= CA 242 (tumor marker) =

Tumor marker

CA 242 is a tumor marker for sialylated Lewis carbohydrates associated with adenocarcinomas and e-selectin-mediated metastatic risk. It is commonly tested along with CEA, CA19-9, and CA242 for detecting pancreatic cancer. The specificity of CA 242 is higher than similar markers. Current research dictates that diagnostic efficiency is highest when various tumor markers are tested for at once.

CA 242 has been used clinically as a diagnostic biomarker for pancreatic, colorectal and other cancers. Since CA 242 is overexpressed in malignant tumors, it is within reason to assume that CA 242 could be a product of cancer cells. A study was conducted where CA 242 serum levels were acquired from 34, 680 patients with 27 clinically defined diseases. The data acquired shows that patients with pancreatic cancer, cervical cancer and lymphoma had the highest levels of the CA 242 serum, which was followed by esophageal, colon and ovarian cancer. CA 242 can be shown to detect other types of cancer as shown.

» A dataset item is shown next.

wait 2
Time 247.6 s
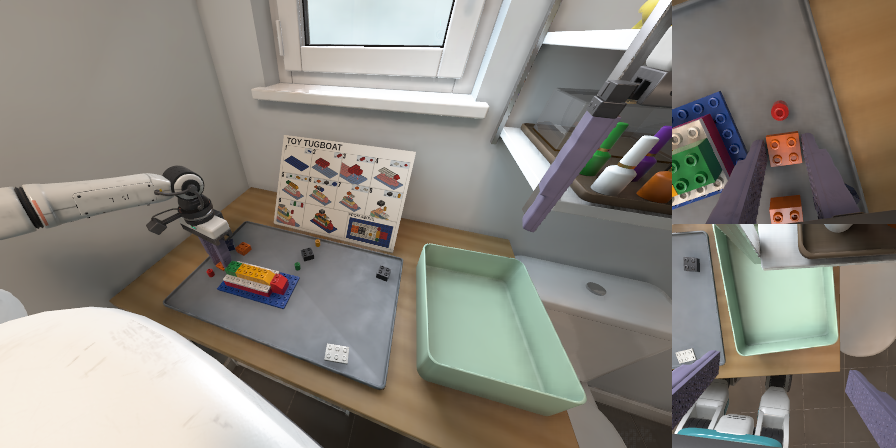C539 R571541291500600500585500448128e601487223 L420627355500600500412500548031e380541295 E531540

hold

== Analysis of CA 242 and other tumor markers ==
The objective of this study was to compare different tumor markers and their diagnostic value. The tumor markers tested in this experiment were CA 19-9, CA 242 and CEA tumor markers. The data revealed that although each marker has its own level of specificity and corresponds to a cancer, all three markers together increase diagnostic value.